For younger investors, Social Security appears to be on shaky ground.
At the current rate, the program will have to start offering reduced payments in 2034. While politicians are unlikely to let the program die when you retire, experts say it may make sense to start thinking about Social Security benefits. as a small part of your retirement.
“My mindset is to start thinking of it as a little supplemental income in retirement,” says Nick Foulks, director of customer engagement and communication strategy at Great Waters Financial.
Still, when you’re planning a certain lifestyle in retirement, it would be nice to know what that income would look like. Here’s how Social Security payments are calculated and how you can find out what yours could be, even if you’re years away from retirement.
Check now the status of your Social Security benefits
Social Security benefits are designed to replace approximately 40% of your earnings, calculated by taking your average monthly earnings during your 35 most lucrative working years and adjusting for inflation.

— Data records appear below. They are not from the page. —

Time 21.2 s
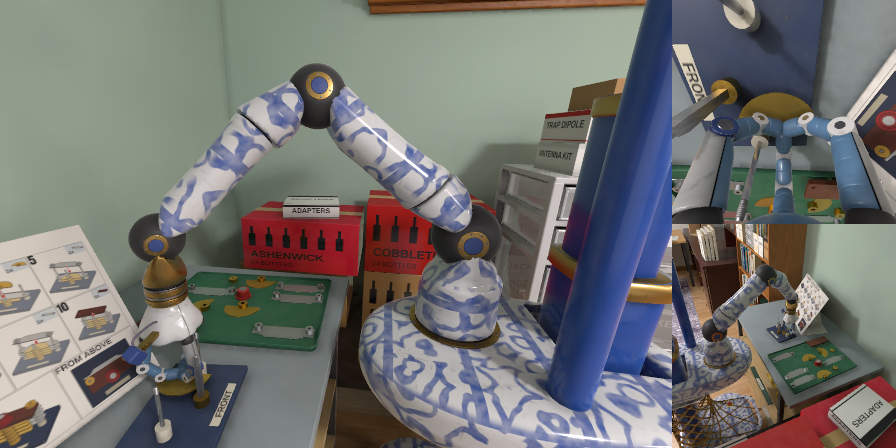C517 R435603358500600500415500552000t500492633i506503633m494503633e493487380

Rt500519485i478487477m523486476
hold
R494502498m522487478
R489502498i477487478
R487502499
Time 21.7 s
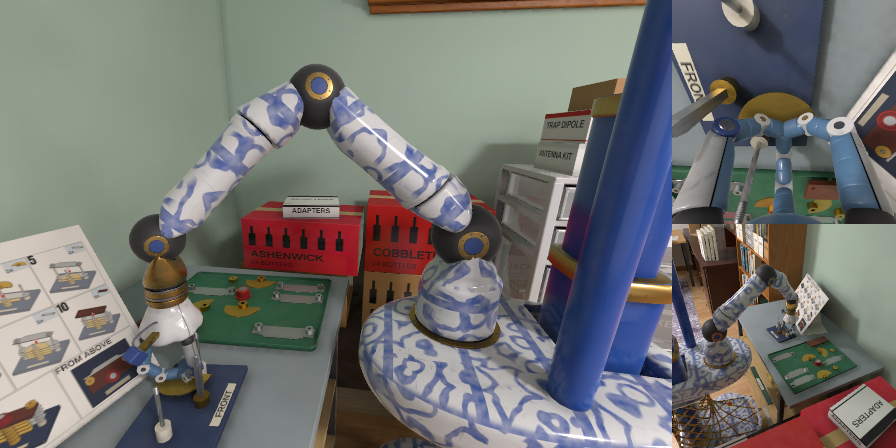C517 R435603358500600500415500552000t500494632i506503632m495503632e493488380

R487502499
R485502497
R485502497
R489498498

The amount you receive fluctuates depending on when you claim your benefits. For those born in 1960 or later, the full retirement age is currently 67. You can elect to receive benefits starting at age 62, but retiring early could result in up to a 30% reduction in your benefit amount.
If you delay retirement beyond your full retirement age, you will receive an 8% annual increase in your payment until your benefit reaches a maximum of 70.

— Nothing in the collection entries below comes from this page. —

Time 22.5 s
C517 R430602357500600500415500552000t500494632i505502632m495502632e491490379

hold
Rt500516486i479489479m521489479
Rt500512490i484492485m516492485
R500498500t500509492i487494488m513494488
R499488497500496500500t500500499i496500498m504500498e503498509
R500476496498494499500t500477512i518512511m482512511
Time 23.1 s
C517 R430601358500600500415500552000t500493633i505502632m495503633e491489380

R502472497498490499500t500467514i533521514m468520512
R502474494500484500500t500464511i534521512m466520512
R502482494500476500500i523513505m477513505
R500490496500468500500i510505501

Depending on your financial situation, it may make sense to take Social Security sooner or later. But no matter when you retire, it’s critical to make sure you’re getting the maximum benefit you qualify for. And that means making sure the Social Security Administration has your numbers right now.
“Make sure you count all your years,” says Foulks. “Every year, I check my earnings record to make sure they’re counting my earnings properly.”

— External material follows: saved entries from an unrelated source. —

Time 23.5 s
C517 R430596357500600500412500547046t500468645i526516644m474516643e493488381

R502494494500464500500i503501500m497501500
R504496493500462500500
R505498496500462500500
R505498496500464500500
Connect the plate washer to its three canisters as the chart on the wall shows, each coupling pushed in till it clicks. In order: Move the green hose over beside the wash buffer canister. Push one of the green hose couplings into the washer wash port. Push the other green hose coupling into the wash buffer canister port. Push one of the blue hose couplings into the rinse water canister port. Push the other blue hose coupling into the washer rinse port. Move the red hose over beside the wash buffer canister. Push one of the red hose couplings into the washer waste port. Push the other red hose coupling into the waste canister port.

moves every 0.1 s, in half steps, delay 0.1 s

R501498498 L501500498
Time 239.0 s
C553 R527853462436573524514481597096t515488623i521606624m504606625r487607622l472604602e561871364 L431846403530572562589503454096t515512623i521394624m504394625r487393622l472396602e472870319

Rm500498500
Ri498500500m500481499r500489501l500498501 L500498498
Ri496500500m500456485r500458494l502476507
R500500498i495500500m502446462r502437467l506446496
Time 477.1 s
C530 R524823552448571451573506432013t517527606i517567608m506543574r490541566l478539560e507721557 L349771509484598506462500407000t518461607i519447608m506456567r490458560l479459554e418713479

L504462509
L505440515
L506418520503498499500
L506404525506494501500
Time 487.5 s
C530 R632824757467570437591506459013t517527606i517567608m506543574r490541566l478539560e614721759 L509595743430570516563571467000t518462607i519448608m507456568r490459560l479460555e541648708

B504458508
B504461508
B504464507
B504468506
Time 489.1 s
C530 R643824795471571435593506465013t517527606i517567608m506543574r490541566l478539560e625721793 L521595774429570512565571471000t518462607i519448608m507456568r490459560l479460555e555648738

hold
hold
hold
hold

The earnings listed for a given year must match your total income before taxes. Errors could arise if you changed jobs or started work in the middle of the year, says Foulks.
To verify your information, create an account on the Social Security Administration website (you’ll have to jump through a few hoops to verify your identity) and download your Social Security Statement. This document will state what you have earned each year so far, as well as what your current benefit would be, if you claimed between the ages of 62 and 70.
Staying on top of your annual earnings now can save you a lot of headaches down the road. If you find a discrepancy, you will need to file a formal request for a correction with SSA, which will require you to provide documents showing that your income is correct.
In other words, stay on top of this now, or you might have to dig up 20-year-old W-2s at some point.
Plus, by checking your Social Security status now, you’ll have a better idea of what you’ll need to save to fund the lifestyle you want to live in retirement.
“That can be a guiding light right there,” says Foulks. “You may not know all the pieces of the puzzle, but at least you’re getting a rough outline of that one.”